The Morning Briefing:

Click on the link below to appreciate how fast and the impact of rising unemployment over the past 30 months.  The map will open in a separate window.



President Obama is holding a jobs fair, not to fill jobs but to identify ways to stimulate job growth in the United States.  The United States is mired in unemployment.  Despite a .2 points decline in the overall unemployment rate (from 10.2% to 10%), unemployment and low incomes remains the greatest threat to the United States.  While other nations around the globe are coming out of the global recession, the United States continues to lag.  The administration is focused on cap and trade (the environment) and health care while Americans are saying,” show me the jobs!”

The administration has tried to stimulate the economy back to life with government spending, but joblessness continues to haunt our country.  Zinger looks at the implications of government spending on economic recovery, how TARP funds have become a new source of government spending, the legislative agenda and what must be done to reenergize our national economy.



Who Said It?

“Good tactics can save even the worst strategy. Bad tactics will destroy even the best strategy.”




The Morning Briefing:

Late in 2008, President Bush and Congress authorized $700 Billion for the Troubled Asset Relief Program (TARP).  Recognizing that the United States faced a liquidity crisis, the government knew they had to act and act quickly or our economy would shut down.  Many felt that they acted too quickly and essentially bailed out Wall Street and left Main Street in a recession that has gripped the United States for the past two years.

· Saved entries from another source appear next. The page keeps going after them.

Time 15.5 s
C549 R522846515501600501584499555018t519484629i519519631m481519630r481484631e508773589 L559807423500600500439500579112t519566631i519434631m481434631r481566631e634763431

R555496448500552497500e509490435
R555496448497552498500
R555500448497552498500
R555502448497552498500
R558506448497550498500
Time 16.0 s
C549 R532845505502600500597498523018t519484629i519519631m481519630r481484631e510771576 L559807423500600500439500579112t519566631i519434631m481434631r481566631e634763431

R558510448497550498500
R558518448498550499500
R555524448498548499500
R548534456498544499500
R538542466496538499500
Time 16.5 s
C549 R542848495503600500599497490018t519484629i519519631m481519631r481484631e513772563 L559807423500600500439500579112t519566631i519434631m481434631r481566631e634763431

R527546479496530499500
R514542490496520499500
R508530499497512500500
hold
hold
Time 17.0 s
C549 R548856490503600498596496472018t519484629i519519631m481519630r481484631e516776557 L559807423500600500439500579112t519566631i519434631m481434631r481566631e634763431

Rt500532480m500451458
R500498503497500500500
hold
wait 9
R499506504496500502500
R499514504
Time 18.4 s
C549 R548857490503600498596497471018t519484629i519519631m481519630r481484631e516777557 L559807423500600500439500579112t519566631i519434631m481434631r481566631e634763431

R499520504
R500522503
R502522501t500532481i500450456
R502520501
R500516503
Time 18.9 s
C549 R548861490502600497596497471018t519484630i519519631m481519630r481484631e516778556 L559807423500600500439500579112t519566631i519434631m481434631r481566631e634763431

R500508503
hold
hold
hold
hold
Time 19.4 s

Bailouts through TARP, while messy, where critical to bringing us back from the brink of a far worse economic calamity.  Many people talk about the Stimulus bill as the vehicle for staving off the economic collapse of the US economy, and it has helped ease the situation, but it was TARP that prevented a collapse of our financial institutions.  The government interjecting funds in financial institutions kept these companies from going under.  It also kept funds flowing in our economy to help stabilize the liquidity crisis.

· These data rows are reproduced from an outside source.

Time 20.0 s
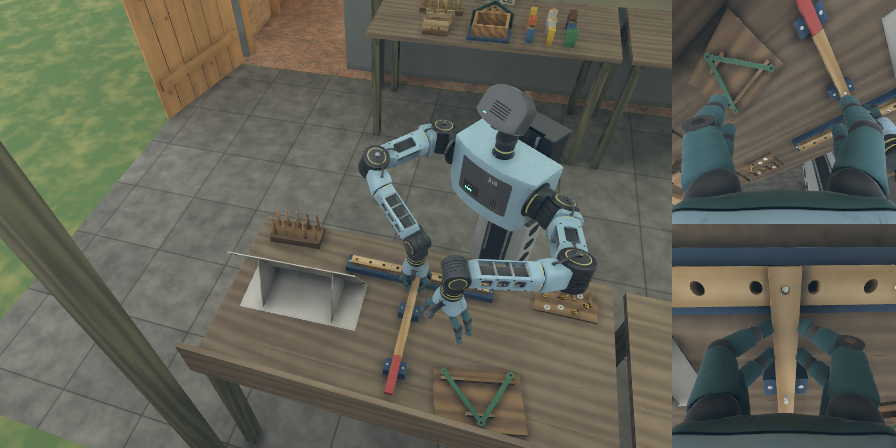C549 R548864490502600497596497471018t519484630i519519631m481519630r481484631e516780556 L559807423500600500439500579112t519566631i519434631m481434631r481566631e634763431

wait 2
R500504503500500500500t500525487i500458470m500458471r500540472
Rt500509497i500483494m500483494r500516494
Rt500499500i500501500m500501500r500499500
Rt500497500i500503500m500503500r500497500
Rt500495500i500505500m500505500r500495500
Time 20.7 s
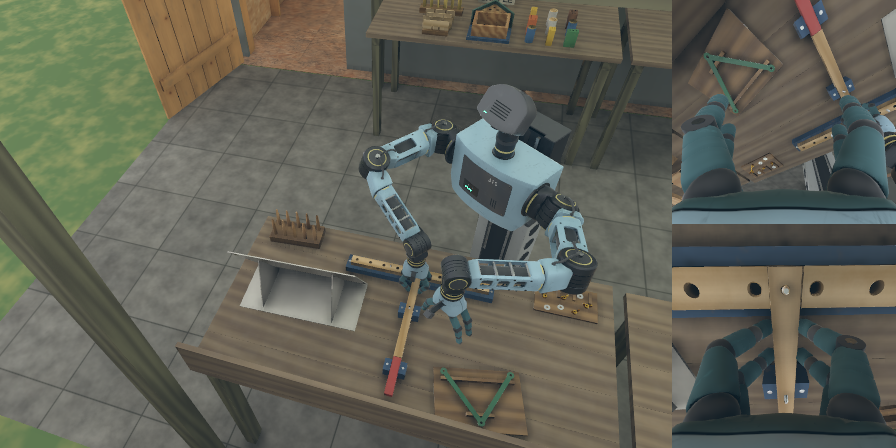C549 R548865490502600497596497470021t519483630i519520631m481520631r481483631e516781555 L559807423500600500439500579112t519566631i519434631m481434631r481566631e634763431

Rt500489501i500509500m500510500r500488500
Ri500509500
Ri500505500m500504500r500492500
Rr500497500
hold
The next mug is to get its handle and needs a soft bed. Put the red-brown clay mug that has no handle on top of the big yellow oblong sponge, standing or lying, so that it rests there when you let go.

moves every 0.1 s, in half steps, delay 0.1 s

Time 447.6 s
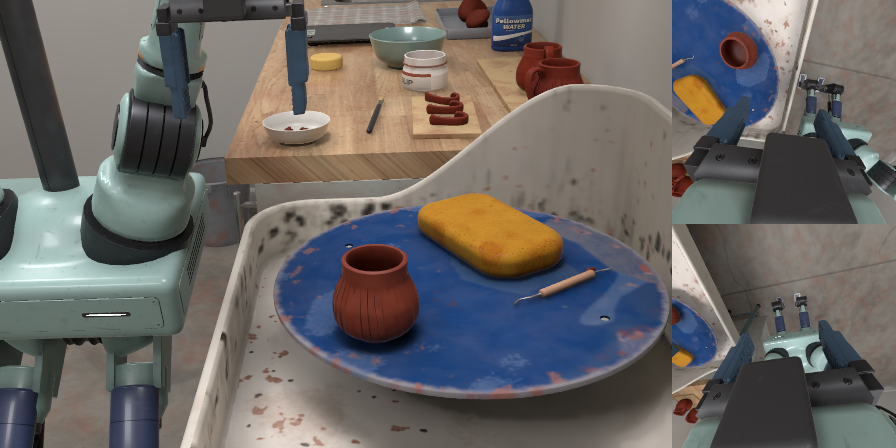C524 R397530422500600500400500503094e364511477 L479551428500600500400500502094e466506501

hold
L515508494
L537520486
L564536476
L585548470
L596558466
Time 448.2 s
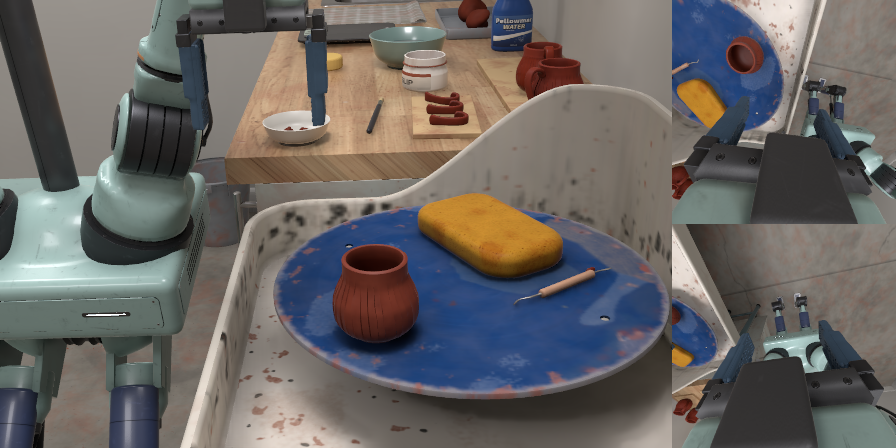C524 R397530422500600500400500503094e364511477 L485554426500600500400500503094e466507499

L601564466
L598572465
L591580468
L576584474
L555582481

But as the government doled out cash for crisis funds to the financial institutions, strings were attached.  The government has dictated terms.  Not only on the use of the cash, but also on compensation of employees of these companies.  Many United States citizens were outraged at the large compensation packages that some of the Wall Street “thugs” were garnering, especially at a time when the average American was hurting.  The administration added fuel to this fire.  Much as FDR had done in the 30’s, the Obama administration has targeted the greedy and balanced the bailouts against the opportunity to end the “abusive compensation system of Wall Street.”  A number of Legislators believed that forcing financial institutions to take money, even though they didn’t request it, provided the leverage to influence the compensation and policies of these companies, so that is exactly what happened.  Some companies were forced to accept TARP funds.

Now, some of these institutions are working hard to repay the government loans as quickly as possible.  Bank of America just announced that they plan to repay their TARP loan in the near future.  For companies like Bank of America, repaying the TARP loans gets the government out of corporate decision making process that they believe is critical to hiring a new CEO and retaining top talent.  In an industry where average senior compensation is $700,000, it is difficult to retain talent and attract the best and brightest when the government restricts your compensation to $200,000, but it sure made good political rhetoric when they did it.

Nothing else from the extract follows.